Returns on cash investments are considerably lower than on other investments

Cash investments are normally short-term commitments, often only for 90 days or even shorter periods. The returns they offer are in the form of interest payments. Market interest rates dictate how much you, as an investor, can earn on your cash. While it is possible to earn annual returns of 8% or higher on investments in stocks or shares, the return on a cash investment may only be 1% per year.

However, given that South African interest rates are currently at record lows, the real (after-inflation) return on cash investments in South Africa is currently close to zero. This is not vastly different from many other major economies: in fact, it has been -2% in the US.

Cash investments include call accounts, deposit accounts with fixed notice periods (some require as little as seven days’ notice) and money market funds. In some instances, call and fixed deposit accounts are also available in foreign currencies (dollars, euros and sterling).

Cash investments are associated with extremely low levels of risk

If you are investing your money in cash, you are unlikely to lose the money you initially invested – a risk you do face when you invest in any of the other major asset classes. However, you do face the risk of interest rates declining, as well as inflation steadily eating away at the purchasing power of your money over time.

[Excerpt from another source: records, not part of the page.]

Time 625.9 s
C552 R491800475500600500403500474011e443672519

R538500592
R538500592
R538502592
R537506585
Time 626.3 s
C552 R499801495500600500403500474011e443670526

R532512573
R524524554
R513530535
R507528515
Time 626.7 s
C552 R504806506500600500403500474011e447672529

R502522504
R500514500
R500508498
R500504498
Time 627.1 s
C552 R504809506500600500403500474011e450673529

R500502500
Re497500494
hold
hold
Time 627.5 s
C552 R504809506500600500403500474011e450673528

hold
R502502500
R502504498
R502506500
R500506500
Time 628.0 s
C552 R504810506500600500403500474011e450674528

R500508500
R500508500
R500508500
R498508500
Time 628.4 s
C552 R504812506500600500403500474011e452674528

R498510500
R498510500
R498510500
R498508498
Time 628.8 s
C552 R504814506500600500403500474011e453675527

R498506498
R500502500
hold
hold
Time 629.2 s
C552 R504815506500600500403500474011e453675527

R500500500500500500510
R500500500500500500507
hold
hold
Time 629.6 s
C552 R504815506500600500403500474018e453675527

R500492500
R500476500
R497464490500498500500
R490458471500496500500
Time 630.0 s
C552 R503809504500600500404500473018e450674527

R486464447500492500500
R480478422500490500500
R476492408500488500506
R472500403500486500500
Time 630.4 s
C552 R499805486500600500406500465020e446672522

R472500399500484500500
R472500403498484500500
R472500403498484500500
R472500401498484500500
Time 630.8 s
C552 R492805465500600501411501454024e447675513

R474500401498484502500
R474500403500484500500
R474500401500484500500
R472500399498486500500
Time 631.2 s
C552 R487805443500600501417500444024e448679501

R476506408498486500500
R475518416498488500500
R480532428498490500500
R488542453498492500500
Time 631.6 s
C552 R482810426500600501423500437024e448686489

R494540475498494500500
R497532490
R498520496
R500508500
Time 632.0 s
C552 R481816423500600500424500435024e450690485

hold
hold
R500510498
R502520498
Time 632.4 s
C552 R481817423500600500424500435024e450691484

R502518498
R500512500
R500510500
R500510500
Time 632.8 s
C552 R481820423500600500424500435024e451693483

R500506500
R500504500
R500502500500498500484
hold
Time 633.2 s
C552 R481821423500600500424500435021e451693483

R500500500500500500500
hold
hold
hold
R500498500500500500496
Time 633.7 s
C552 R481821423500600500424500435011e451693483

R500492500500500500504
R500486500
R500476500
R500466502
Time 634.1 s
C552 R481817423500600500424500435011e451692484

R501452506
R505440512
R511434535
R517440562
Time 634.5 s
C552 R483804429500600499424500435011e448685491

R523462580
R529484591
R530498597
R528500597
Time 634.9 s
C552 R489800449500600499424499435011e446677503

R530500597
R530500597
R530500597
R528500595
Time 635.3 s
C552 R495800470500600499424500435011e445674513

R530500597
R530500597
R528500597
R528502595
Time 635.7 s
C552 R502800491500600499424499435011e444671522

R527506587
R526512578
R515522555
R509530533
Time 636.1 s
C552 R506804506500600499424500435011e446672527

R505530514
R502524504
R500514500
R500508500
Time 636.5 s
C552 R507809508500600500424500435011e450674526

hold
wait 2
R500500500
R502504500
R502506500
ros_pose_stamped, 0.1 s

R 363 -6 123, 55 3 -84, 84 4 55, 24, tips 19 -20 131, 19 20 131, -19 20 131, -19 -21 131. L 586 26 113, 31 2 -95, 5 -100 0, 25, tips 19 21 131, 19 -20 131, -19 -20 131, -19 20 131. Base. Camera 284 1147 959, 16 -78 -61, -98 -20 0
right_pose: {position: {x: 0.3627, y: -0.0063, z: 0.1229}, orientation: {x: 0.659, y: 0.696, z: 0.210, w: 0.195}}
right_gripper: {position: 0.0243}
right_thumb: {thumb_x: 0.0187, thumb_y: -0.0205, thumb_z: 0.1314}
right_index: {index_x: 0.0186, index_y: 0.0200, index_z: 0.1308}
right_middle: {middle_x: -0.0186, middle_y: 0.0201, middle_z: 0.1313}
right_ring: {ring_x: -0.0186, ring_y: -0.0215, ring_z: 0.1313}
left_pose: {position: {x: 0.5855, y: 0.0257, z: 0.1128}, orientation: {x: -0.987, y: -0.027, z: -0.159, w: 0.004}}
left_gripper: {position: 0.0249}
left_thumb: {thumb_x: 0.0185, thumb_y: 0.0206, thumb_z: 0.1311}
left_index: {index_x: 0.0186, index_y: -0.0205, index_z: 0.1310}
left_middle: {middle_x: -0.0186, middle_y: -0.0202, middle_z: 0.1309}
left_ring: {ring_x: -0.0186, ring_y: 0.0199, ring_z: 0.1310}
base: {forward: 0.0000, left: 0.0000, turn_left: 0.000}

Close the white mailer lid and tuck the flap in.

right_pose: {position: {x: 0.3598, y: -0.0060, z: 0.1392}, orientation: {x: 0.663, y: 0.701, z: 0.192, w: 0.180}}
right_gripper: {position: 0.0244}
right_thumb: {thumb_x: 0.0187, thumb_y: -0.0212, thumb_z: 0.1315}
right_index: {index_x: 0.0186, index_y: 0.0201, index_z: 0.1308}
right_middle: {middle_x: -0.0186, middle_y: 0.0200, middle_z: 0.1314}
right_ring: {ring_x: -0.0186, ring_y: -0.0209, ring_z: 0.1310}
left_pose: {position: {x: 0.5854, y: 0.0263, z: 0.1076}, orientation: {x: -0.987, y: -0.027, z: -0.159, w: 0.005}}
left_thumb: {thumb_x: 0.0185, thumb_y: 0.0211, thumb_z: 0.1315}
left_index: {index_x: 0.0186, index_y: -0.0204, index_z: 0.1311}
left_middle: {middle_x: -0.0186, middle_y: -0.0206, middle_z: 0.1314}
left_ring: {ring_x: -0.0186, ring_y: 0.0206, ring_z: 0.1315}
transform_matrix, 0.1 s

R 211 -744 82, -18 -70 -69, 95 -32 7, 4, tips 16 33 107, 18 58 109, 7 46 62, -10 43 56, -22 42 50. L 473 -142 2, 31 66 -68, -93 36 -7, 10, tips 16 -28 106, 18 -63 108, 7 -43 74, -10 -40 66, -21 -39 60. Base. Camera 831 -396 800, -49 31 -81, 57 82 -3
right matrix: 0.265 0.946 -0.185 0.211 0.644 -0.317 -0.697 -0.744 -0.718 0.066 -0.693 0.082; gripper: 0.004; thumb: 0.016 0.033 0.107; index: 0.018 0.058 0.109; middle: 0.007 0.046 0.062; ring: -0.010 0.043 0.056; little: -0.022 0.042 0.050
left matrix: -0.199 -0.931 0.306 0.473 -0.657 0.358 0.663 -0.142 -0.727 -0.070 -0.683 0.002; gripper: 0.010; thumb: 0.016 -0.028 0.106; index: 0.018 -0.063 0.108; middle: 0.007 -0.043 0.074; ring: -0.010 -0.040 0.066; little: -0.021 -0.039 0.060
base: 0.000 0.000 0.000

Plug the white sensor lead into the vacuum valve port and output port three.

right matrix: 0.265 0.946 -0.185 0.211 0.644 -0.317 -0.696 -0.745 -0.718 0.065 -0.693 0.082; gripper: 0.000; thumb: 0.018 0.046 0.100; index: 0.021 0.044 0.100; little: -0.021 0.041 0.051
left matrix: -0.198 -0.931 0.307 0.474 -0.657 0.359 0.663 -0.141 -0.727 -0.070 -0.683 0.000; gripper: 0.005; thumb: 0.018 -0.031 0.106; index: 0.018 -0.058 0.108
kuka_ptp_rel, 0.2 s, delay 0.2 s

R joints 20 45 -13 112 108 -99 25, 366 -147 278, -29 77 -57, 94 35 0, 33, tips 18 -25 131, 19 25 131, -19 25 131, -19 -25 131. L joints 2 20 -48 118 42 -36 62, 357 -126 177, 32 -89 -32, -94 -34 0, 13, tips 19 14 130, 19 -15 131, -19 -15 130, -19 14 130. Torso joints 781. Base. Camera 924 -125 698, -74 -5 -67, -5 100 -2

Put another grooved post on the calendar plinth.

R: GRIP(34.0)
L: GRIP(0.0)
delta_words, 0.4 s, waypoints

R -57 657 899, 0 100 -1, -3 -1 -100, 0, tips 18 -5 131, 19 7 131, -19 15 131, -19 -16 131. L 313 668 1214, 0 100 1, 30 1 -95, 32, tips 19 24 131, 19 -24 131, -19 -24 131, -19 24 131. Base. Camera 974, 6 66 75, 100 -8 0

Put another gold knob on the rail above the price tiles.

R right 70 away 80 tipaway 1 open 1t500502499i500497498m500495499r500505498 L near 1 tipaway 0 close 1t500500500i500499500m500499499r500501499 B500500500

Cash investments give you quick and easy access to your money

A big advantage of cash investments (unless you are in a long-term fixed deposit account) is that you can access your money very quickly and easily. Withdrawing your money in the case of an emergency, or when a better investment opportunity arises, is virtually hassle-free.

Generally speaking, cash investments do not offer inflation-beating returns

In a low interest environment, South African investors need to bear in mind that it is no longer possible for them to take very little risk – by investing mainly in cash, for example – and still earn inflation-beating returns.

Interest rates are expected to remain low for the foreseeable future. So investors who rely on income will need to take on more risk if they want to achieve higher income distributions. To do so they will need to invest in longer-dated bonds, corporate bonds, listed property and equities and not just cash.

Inflation, as measured by the consumer price index (CPI), has breached 6% but we expect it to average 5.25% during 2014. Money market funds are yielding about 5% a year. This means that currently money market funds are losing ground against inflation, especially in cases where investors pay tax on the interest.